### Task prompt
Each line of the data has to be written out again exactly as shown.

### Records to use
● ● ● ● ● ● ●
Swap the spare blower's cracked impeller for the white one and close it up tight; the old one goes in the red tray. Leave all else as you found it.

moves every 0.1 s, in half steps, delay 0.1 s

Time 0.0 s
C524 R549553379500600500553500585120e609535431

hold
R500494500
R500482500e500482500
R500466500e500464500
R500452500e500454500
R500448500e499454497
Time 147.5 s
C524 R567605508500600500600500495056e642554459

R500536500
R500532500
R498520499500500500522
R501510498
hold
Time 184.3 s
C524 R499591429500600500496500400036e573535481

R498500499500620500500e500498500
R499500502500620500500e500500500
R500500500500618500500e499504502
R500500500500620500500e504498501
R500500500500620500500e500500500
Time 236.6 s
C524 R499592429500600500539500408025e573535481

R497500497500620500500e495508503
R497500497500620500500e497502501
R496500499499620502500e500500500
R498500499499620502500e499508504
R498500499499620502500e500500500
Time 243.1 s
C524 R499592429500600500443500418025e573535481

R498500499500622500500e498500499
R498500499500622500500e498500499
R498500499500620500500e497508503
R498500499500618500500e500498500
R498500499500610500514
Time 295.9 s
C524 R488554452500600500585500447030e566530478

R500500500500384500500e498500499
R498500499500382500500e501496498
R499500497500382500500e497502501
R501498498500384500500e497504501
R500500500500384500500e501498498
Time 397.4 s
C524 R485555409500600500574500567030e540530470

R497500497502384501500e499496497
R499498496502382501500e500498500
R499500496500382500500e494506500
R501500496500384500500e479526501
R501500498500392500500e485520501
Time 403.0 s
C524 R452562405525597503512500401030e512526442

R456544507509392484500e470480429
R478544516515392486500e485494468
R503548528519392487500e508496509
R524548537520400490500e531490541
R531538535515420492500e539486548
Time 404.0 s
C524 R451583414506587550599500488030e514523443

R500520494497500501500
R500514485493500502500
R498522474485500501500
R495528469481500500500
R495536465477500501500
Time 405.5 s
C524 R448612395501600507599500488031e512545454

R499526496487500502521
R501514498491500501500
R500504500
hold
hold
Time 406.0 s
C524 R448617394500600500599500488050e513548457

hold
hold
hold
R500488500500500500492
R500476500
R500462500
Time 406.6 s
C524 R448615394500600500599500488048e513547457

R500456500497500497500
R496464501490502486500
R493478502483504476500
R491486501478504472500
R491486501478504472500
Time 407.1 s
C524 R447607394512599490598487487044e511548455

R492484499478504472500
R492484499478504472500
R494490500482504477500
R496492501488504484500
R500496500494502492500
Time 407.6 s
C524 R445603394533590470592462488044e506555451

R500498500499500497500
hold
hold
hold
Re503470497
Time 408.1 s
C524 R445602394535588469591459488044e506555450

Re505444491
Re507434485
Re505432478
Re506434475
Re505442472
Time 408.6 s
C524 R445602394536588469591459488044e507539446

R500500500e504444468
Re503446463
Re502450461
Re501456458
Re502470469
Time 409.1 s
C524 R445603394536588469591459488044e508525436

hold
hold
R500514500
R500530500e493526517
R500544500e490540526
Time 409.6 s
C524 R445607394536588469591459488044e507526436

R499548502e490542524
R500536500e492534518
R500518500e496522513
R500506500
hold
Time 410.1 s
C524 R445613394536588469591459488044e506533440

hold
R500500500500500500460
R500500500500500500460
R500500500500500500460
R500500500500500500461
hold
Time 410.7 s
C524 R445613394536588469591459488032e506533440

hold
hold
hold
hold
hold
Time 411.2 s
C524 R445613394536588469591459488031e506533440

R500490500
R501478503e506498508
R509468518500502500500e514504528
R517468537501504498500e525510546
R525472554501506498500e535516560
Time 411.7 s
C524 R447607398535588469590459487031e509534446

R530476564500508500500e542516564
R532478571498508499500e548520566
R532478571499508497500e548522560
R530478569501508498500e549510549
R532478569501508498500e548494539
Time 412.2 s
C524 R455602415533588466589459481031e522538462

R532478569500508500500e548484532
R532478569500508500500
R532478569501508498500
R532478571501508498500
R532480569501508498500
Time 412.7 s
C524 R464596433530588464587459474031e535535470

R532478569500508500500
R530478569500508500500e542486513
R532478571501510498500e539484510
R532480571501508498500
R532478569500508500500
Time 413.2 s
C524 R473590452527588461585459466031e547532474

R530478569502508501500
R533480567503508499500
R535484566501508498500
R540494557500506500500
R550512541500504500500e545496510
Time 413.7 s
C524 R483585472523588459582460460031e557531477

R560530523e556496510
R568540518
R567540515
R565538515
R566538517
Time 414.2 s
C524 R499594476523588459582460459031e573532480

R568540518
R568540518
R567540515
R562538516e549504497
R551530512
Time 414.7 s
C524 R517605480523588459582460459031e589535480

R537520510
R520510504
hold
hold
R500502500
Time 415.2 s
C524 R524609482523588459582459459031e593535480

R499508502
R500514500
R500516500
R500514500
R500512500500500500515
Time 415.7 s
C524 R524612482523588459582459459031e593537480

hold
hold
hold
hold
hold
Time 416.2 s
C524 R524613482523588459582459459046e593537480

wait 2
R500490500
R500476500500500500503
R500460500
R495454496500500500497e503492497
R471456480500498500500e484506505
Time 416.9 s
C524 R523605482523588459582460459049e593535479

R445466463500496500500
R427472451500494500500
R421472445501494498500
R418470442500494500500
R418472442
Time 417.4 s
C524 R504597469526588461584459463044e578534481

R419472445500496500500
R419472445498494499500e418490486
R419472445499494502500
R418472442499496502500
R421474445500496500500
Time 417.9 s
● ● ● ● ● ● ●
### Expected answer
Swap the spare blower's cracked impeller for the white one and close it up tight; the old one goes in the red tray. Leave all else as you found it.

moves every 0.1 s, in half steps, delay 0.1 s

Time 0.0 s
C524 R549553379500600500553500585120e609535431

hold
R500494500
R500482500e500482500
R500466500e500464500
R500452500e500454500
R500448500e499454497
Time 147.5 s
C524 R567605508500600500600500495056e642554459

R500536500
R500532500
R498520499500500500522
R501510498
hold
Time 184.3 s
C524 R499591429500600500496500400036e573535481

R498500499500620500500e500498500
R499500502500620500500e500500500
R500500500500618500500e499504502
R500500500500620500500e504498501
R500500500500620500500e500500500
Time 236.6 s
C524 R499592429500600500539500408025e573535481

R497500497500620500500e495508503
R497500497500620500500e497502501
R496500499499620502500e500500500
R498500499499620502500e499508504
R498500499499620502500e500500500
Time 243.1 s
C524 R499592429500600500443500418025e573535481

R498500499500622500500e498500499
R498500499500622500500e498500499
R498500499500620500500e497508503
R498500499500618500500e500498500
R498500499500610500514
Time 295.9 s
C524 R488554452500600500585500447030e566530478

R500500500500384500500e498500499
R498500499500382500500e501496498
R499500497500382500500e497502501
R501498498500384500500e497504501
R500500500500384500500e501498498
Time 397.4 s
C524 R485555409500600500574500567030e540530470

R497500497502384501500e499496497
R499498496502382501500e500498500
R499500496500382500500e494506500
R501500496500384500500e479526501
R501500498500392500500e485520501
Time 403.0 s
C524 R452562405525597503512500401030e512526442

R456544507509392484500e470480429
R478544516515392486500e485494468
R503548528519392487500e508496509
R524548537520400490500e531490541
R531538535515420492500e539486548
Time 404.0 s
C524 R451583414506587550599500488030e514523443

R500520494497500501500
R500514485493500502500
R498522474485500501500
R495528469481500500500
R495536465477500501500
Time 405.5 s
C524 R448612395501600507599500488031e512545454

R499526496487500502521
R501514498491500501500
R500504500
hold
hold
Time 406.0 s
C524 R448617394500600500599500488050e513548457

hold
hold
hold
R500488500500500500492
R500476500
R500462500
Time 406.6 s
C524 R448615394500600500599500488048e513547457

R500456500497500497500
R496464501490502486500
R493478502483504476500
R491486501478504472500
R491486501478504472500
Time 407.1 s
C524 R447607394512599490598487487044e511548455

R492484499478504472500
R492484499478504472500
R494490500482504477500
R496492501488504484500
R500496500494502492500
Time 407.6 s
C524 R445603394533590470592462488044e506555451

R500498500499500497500
hold
hold
hold
Re503470497
Time 408.1 s
C524 R445602394535588469591459488044e506555450

Re505444491
Re507434485
Re505432478
Re506434475
Re505442472
Time 408.6 s
C524 R445602394536588469591459488044e507539446

R500500500e504444468
Re503446463
Re502450461
Re501456458
Re502470469
Time 409.1 s
C524 R445603394536588469591459488044e508525436

hold
hold
R500514500
R500530500e493526517
R500544500e490540526
Time 409.6 s
C524 R445607394536588469591459488044e507526436

R499548502e490542524
R500536500e492534518
R500518500e496522513
R500506500
hold
Time 410.1 s
C524 R445613394536588469591459488044e506533440

hold
R500500500500500500460
R500500500500500500460
R500500500500500500460
R500500500500500500461
hold
Time 410.7 s
C524 R445613394536588469591459488032e506533440

hold
hold
hold
hold
hold
Time 411.2 s
C524 R445613394536588469591459488031e506533440

R500490500
R501478503e506498508
R509468518500502500500e514504528
R517468537501504498500e525510546
R525472554501506498500e535516560
Time 411.7 s
C524 R447607398535588469590459487031e509534446

R530476564500508500500e542516564
R532478571498508499500e548520566
R532478571499508497500e548522560
R530478569501508498500e549510549
R532478569501508498500e548494539
Time 412.2 s
C524 R455602415533588466589459481031e522538462

R532478569500508500500e548484532
R532478569500508500500
R532478569501508498500
R532478571501508498500
R532480569501508498500
Time 412.7 s
C524 R464596433530588464587459474031e535535470

R532478569500508500500
R530478569500508500500e542486513
R532478571501510498500e539484510
R532480571501508498500
R532478569500508500500
Time 413.2 s
C524 R473590452527588461585459466031e547532474

R530478569502508501500
R533480567503508499500
R535484566501508498500
R540494557500506500500
R550512541500504500500e545496510
Time 413.7 s
C524 R483585472523588459582460460031e557531477

R560530523e556496510
R568540518
R567540515
R565538515
R566538517
Time 414.2 s
C524 R499594476523588459582460459031e573532480

R568540518
R568540518
R567540515
R562538516e549504497
R551530512
Time 414.7 s
C524 R517605480523588459582460459031e589535480

R537520510
R520510504
hold
hold
R500502500
Time 415.2 s
C524 R524609482523588459582459459031e593535480

R499508502
R500514500
R500516500
R500514500
R500512500500500500515
Time 415.7 s
C524 R524612482523588459582459459031e593537480

hold
hold
hold
hold
hold
Time 416.2 s
C524 R524613482523588459582459459046e593537480

wait 2
R500490500
R500476500500500500503
R500460500
R495454496500500500497e503492497
R471456480500498500500e484506505
Time 416.9 s
C524 R523605482523588459582460459049e593535479

R445466463500496500500
R427472451500494500500
R421472445501494498500
R418470442500494500500
R418472442
Time 417.4 s
C524 R504597469526588461584459463044e578534481

R419472445500496500500
R419472445498494499500e418490486
R419472445499494502500
R418472442499496502500
R421474445500496500500
Time 417.9 s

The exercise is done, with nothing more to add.